The Student Body: Short Stories About College Students and Professors
by Vicki Urquhart
If ever a book cover belied its contents The Student Body: Short Stories About College Students and Professors does. Don’ t be put off by the title and the unfortunate choice of headless torsos used as cover art. Beyond these obstacles is a collection of funny, sad, sardonic, self-effacing, and tender tales. The characters are recognizable, the settings are familiar, and the situations are believable.
It is evident that editor John McNally, assistant professor of English at Wake Forest University in Winston-Salem, North Carolina, carefully selected and skillfully juxtaposed these narratives. Opening with Richard Russo’s “The Whore’ s Child,” McNally offers a story of a dour old nun who buffets every attempt by the instructor to shape her writing. She has already lived her life and has no interest in creating a fiction; rather, she joins the class to record both memoir and lesson.
Alternately, in the second story, a young man and woman are just beginning their adult lives. In Amy Knox Brown’s “Strip Battleship,” their youthful sexual explorations seem innocent and light compared to the nun’s life of sadness and adversity. Her story is at an end, while theirs is just beginning, and they have much to learn about life, love, and loyalty.
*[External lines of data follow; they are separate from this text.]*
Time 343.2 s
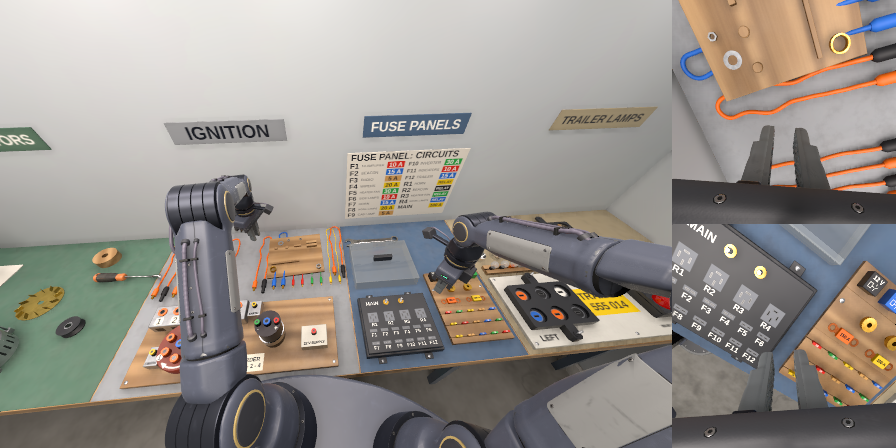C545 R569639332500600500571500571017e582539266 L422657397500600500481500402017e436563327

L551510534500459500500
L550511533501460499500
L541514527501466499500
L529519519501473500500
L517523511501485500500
McNally strengthens the collection by including selections from well-established writers as well as newcomers. His division of the book into two sections, either student or faculty, is simplistic, but it does impose order on the seventeen different stories.
Nonetheless, these narratives are really just about people–neither students nor faculty in particular, and many are equally stories of students and faculty.
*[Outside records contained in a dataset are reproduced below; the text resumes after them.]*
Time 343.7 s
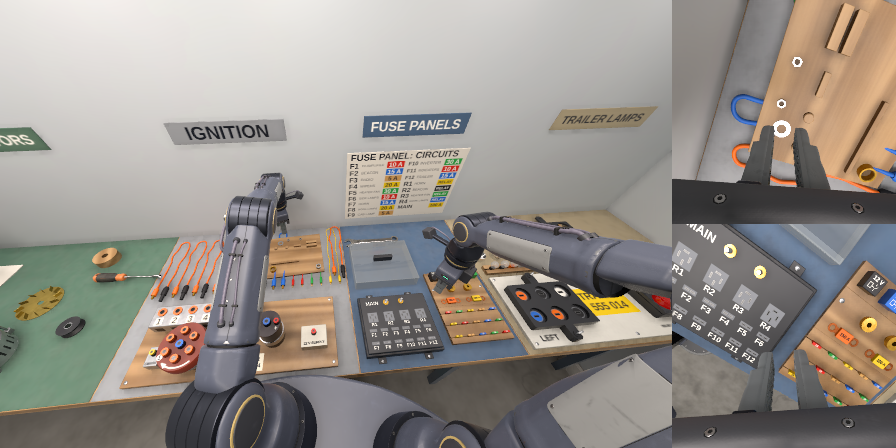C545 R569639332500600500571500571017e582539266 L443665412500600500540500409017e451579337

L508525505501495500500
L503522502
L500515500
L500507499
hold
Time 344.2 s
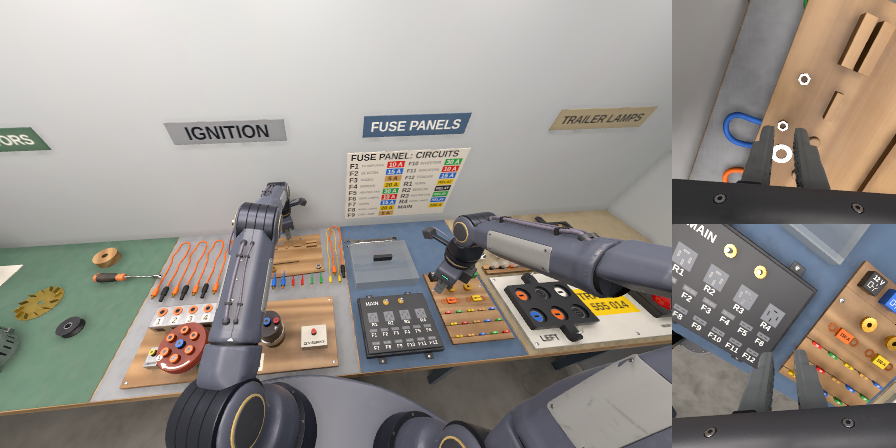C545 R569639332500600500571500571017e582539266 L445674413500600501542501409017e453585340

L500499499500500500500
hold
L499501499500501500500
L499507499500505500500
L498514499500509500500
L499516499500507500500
I confess to having found the stories about students infinitely more interesting, and the stories about faculty far too predictable. Among the student stories, for instance, are the strident tones of Rebecca Lee’s “The Banks of the Vistula,” reflecting the broader campus milieu of youthful political convictions. And it is into the student stories that McNally surprisingly interjects Stephen King’s “Strawberry Spring,” a teasing tale that raises more questions about the narrator’s guilt or innocence then it answers. An obsessed student’s infatuation with his professor also has a clever twist in Joe Schraufnagel’s “Like Whiskey for Christmas.”
The faculty stories effuse adults who suffer from ill-formed and unsatisfying relationships. Ron Carlson’s “Hartwell,” for instance, introduces a self-deluded, lonely, aging professor headed for hurt and humiliation because of his infatuation with a student. In “Professors” by Tom Whalen, the greatest challenge for one female student apparently has nothing to do with academics and everything to do with staying out of the clutches of more than one of her depraved professors. More stories of sad divorcees, confused wives, and men and women desperate for love follow, and why wouldn’ t they? A college campus is as good a lens as any under which to scrutinize relationships.
These faculty stories are painful reminders that a life in academe can be as personally limiting as it is intellectually freeing.
McNally includes brief biographical information about the authors at the end of the collection. This is a nice touch, and readers can quickly glance through it. Creative writing instructors will want to read this collection for themselves, and then use it in their writing classes.
Ultimately, this anthology is best summed up in the words of
an unnamed student in the first story’s creative writing class who listens to what the nun has written and says, “I really liked this story. It feels real.”